Department of Nutritional Sciences, Faculty of Medicine, University of Toronto, Toronto, Ontario, Canada.
PLoS One. 2012;7(9):e45162. doi: 10.1371/journal.pone.0045162. Epub 2012 Sep 12.
Hormonal contraceptive (HC) use may increase cardiometabolic risk; however, the effect of HC on emerging cardiometabolic and other disease risk factors is not clear.
To determine the association between HC use and plasma proteins involved in established and emerging disease risk pathways.

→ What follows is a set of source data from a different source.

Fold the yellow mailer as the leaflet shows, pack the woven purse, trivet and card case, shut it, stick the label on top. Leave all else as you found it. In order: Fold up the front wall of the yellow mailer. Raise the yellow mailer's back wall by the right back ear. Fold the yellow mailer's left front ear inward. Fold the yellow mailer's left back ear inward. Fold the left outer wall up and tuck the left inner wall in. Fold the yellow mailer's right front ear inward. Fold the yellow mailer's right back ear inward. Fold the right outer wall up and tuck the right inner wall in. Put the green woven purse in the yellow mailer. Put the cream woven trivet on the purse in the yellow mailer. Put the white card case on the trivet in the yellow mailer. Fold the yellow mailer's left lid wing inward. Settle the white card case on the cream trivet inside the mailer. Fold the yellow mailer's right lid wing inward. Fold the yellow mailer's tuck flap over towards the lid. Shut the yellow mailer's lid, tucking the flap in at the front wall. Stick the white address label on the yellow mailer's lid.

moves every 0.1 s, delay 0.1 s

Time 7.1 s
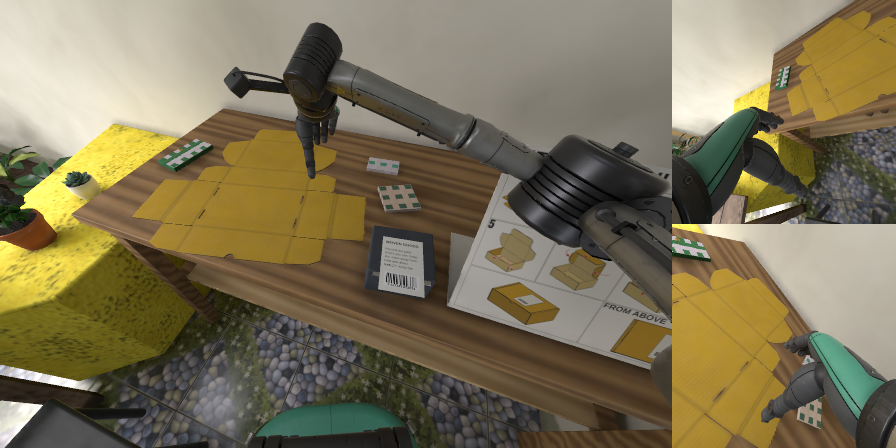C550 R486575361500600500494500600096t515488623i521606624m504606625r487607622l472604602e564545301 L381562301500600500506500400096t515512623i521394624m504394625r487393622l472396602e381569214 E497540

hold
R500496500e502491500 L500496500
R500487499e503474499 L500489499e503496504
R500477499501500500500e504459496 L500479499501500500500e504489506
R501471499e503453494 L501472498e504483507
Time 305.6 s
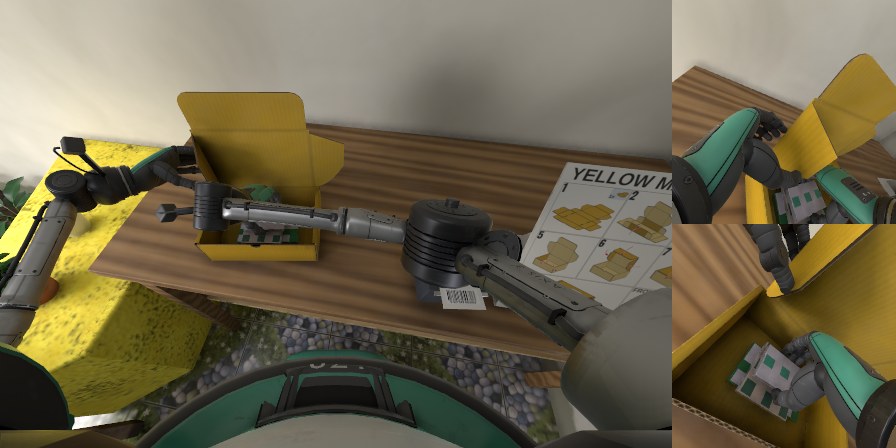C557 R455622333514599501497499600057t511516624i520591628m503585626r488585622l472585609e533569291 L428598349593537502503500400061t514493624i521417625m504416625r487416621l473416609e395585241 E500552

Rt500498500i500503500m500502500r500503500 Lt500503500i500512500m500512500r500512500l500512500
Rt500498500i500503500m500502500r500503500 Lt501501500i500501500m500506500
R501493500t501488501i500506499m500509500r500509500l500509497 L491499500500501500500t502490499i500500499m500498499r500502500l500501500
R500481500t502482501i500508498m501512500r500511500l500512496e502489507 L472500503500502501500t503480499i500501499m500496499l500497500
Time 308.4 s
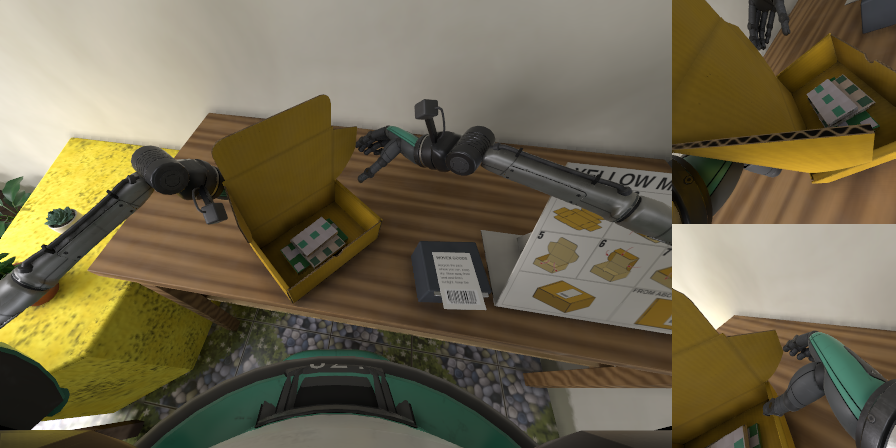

Concentrations of 54 high-abundance plasma proteins were measured simultaneously by LC-MRM/MS in 783 women from the Toronto Nutrigenomics and Health Study. C-reactive protein (CRP) was measured separately. ANCOVA was used to test differences in protein concentrations between users and non-users, and among HC users depending on total hormone dose. Linear regression was used to test the association between duration (years) of HC use and plasma protein concentrations. Principal components analysis (PCA) was used to identify plasma proteomic profiles in users and non-users.

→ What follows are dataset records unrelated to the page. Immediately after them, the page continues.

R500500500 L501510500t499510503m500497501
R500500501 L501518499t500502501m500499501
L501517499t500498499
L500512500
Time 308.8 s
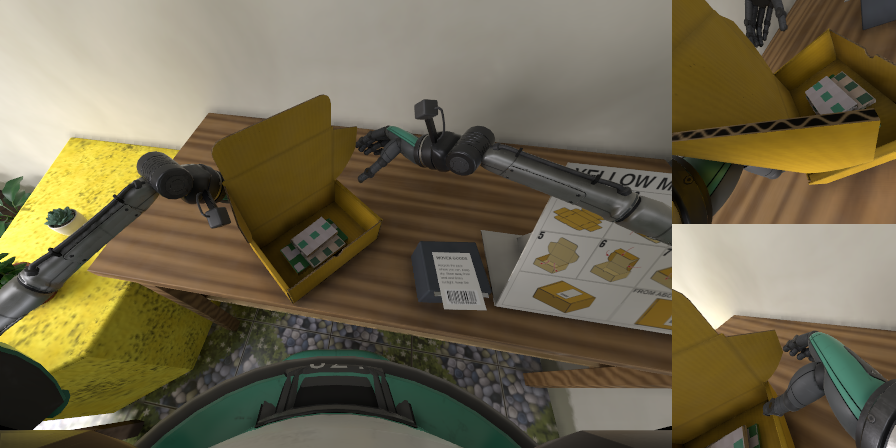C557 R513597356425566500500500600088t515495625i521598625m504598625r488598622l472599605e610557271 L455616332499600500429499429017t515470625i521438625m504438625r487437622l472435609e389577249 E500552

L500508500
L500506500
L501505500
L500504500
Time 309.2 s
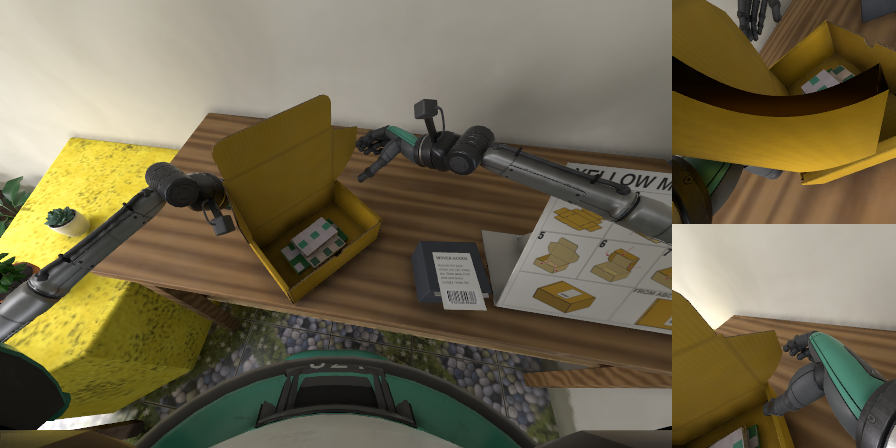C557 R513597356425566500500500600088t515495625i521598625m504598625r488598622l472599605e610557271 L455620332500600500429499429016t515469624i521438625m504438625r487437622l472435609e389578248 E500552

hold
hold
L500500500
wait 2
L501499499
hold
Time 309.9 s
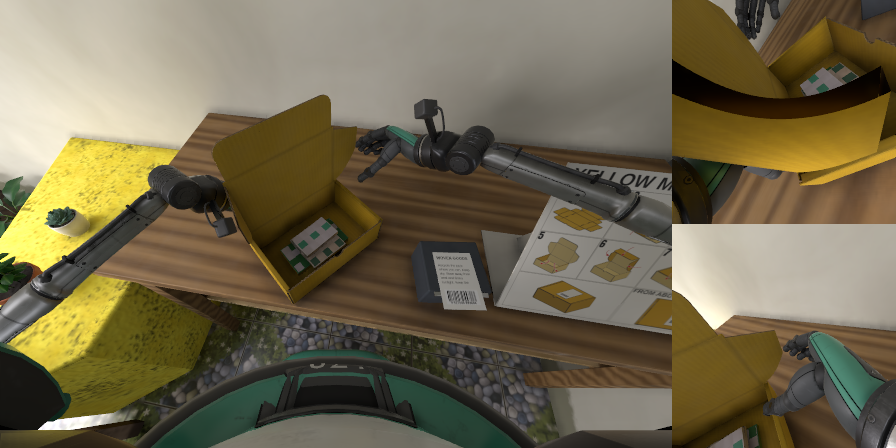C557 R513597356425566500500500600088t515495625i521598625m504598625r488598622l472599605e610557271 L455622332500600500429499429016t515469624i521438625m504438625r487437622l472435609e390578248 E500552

After Bonferroni correction, 19 proteins involved in inflammation, innate immunity, coagulation and blood pressure regulation were significantly different between users and non-users (P<0.0009). These differences were replicated across three distinct ethnocultural groups. Traditional markers of glucose and lipid metabolism were also significantly higher among HC users. Neither hormone dose nor duration of use affected protein concentrations. PCA identified 4 distinct proteomic profiles in users and 3 in non-users.
HC use was associated with different concentrations of plasma proteins along various disease-related pathways, and these differences were present across different ethnicities. Aside from the known effect of HC on traditional biomarkers of cardiometabolic risk, HC use also affects numerous proteins that may be biomarkers of dysregulation in inflammation, coagulation and blood pressure.
激素避孕(HC)的使用可能会增加心血管代谢风险;然而,HC 对新兴的心血管代谢和其他疾病风险因素的影响尚不清楚。
确定 HC 使用与参与既定和新兴疾病风险途径的血浆蛋白之间的关联。
通过 LC-MRM/MS 在多伦多营养基因组学和健康研究中的 783 名女性中同时测量 54 种高丰度血浆蛋白的浓度。单独测量 C 反应蛋白(CRP)。使用 ANCOVA 检验使用者和非使用者之间以及根据总激素剂量的 HC 使用者之间的蛋白浓度差异。线性回归用于检验 HC 使用年限(年)与血浆蛋白浓度之间的关系。主成分分析(PCA)用于鉴定使用者和非使用者的血浆蛋白质组图谱。
经 Bonferroni 校正后,19 种参与炎症、先天免疫、凝血和血压调节的蛋白在使用者和非使用者之间存在显著差异(P<0.0009)。这些差异在三个不同的种族群体中得到了复制。HC 使用者的传统葡萄糖和脂质代谢标志物也明显更高。激素剂量和使用年限均未影响蛋白浓度。PCA 在使用者中鉴定出 4 种不同的蛋白质组图谱,在非使用者中鉴定出 3 种。
HC 使用与多种疾病相关途径的血浆蛋白浓度存在差异,且这些差异存在于不同种族之间。除了 HC 对心血管代谢风险的传统生物标志物的已知影响外,HC 使用还会影响许多可能是炎症、凝血和血压失调的生物标志物的蛋白。